The output format is HOSP_DX//{diagnosis_code_format}//{diagnosis_code} — level 1 is the raw code format from source data (e.g., ICD10CM, ICD9CM), and level 2 is the alphanumeric diagnosis code.

# config/concepts/HOSP_DX.yaml
domain: HOSP_DX
version: 1.0.0
description: Hospital discharge ICD diagnosis codes (pass-through)
mode: pass_through    # Codes come from source data, not predefined
code_prefix: HOSP_DX

sources:
  clif:
    table: hospital_diagnosis
    code_column: diagnosis_code
    format_column: diagnosis_code_format  # Maps to level 1 (e.g., ICD10CM)
    timestamp_column: discharge_dttm
  mimic_iv:
    table: diagnoses_icd
    code_column: diagnosis_code
    format_column: diagnosis_code_format  # Maps to level 1 (e.g., ICD10CM)
    timestamp_column: dischtime

User Extension YAML

Users extend ELF by placing YAML files in config/extensions/:

# config/extensions/my_hospital_labs.yaml
extends_domain: LAB
version: 1.0.0

concepts:
  # Add a new source mapping to an existing concept (override required)
  LAB//creatinine//mg/dL//bmp:
    override: true
    sources:
      my_hospital:
        table: lab_results
        category_column: test_code
        value_column: result
        filter: CREA
        timestamp_column: result_time

  # Add a new concept entirely
  LAB//d_dimer//ng/mL//misc:
    description: D-dimer (ng/mL)
    type: value
    sources:
      my_hospital:
        table: lab_results
        category_column: test_code
        value_column: result
        filter: DDIM
        timestamp_column: result_time

Extension Registration

Extensions are discovered from config/extensions/. Optionally, a config/extensions/registry.yaml lists active extensions:

extensions:
  - my_hospital_labs.yaml
  - my_hospital_vitals.yaml

Versioning & Extensions

Semantic Versioning

Each domain config uses semantic versioning (major.minor.patch):

  • Major: breaking changes — concept redefined, removed, or meaning changed
  • Minor: new concepts or new source mappings added
  • Patch: bug fixes in existing mappings

The concept_version field in codes.parquet records which domain config version produced each concept. This ensures traceability: if ADT taxonomy v2.0 adds a new sub-category, datasets built under v1.0 are still interpretable.

Science evolves, and so do definitions. Versioning makes that evolution traceable rather than silent.

Inheritance & Override Policy

  • Extensions reference a base domain with extends_domain
  • Extensions inherit all default concepts from the base domain
  • Extensions can add new concepts without any flag
  • Extensions can add new source mappings to existing concepts by setting override: true
  • The system rejects overrides that lack this flag.
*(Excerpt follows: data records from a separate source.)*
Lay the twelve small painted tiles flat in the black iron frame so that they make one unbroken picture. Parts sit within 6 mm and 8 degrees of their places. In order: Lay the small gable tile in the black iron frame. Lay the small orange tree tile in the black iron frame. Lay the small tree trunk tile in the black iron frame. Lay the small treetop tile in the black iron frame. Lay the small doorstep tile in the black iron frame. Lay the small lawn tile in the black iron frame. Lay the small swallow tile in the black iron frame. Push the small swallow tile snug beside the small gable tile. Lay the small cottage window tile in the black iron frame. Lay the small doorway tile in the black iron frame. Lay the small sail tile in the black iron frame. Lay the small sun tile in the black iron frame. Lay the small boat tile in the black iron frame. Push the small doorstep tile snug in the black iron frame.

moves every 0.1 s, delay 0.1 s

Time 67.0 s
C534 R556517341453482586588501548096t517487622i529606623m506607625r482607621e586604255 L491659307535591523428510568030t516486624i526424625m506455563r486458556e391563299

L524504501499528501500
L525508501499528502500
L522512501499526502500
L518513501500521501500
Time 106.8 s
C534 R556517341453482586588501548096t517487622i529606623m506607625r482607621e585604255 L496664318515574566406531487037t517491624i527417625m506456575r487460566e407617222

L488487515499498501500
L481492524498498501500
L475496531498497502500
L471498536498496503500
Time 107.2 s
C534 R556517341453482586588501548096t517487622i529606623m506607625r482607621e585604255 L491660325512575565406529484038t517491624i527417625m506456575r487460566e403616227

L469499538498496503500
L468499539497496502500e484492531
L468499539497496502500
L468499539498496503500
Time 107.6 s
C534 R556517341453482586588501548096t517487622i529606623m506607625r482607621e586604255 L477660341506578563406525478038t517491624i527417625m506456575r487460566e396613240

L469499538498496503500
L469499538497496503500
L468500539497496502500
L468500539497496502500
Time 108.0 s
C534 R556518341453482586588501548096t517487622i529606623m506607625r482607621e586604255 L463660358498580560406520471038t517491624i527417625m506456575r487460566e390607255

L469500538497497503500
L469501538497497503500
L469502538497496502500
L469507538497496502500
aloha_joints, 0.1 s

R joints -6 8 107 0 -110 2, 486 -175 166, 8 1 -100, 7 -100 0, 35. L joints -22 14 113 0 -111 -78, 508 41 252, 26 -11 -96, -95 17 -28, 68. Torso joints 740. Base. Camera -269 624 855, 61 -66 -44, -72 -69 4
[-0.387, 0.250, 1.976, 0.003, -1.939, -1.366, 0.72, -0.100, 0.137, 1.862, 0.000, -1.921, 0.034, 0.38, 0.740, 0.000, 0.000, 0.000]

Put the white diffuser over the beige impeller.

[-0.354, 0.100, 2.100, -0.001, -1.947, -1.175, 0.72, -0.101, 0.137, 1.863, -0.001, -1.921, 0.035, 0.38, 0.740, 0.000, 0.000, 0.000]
This prevents accidental changes to default concepts

Flexibility

ELF defines a minimum standard — not a maximum. Users can:

  • Add concepts beyond the ELF defaults via extension configs
  • Have fewer concepts if their data doesn't cover all ELF categories

This mirrors real-world experience. The CLIF consortium spans 10+ sites — some record angiotensin infusion rates, others do not. The right approach is to standardize what IS present at each site, not to require every site to have every concept.

If a hospital has no neurological ICU, it simply has no ADT//TRANSFER_IN//icu//neuro_icu events. If a hospital has a burn ICU that doesn't fit the default taxonomy, they add it via an extension config. The framework adapts to reality rather than demanding reality conform to it.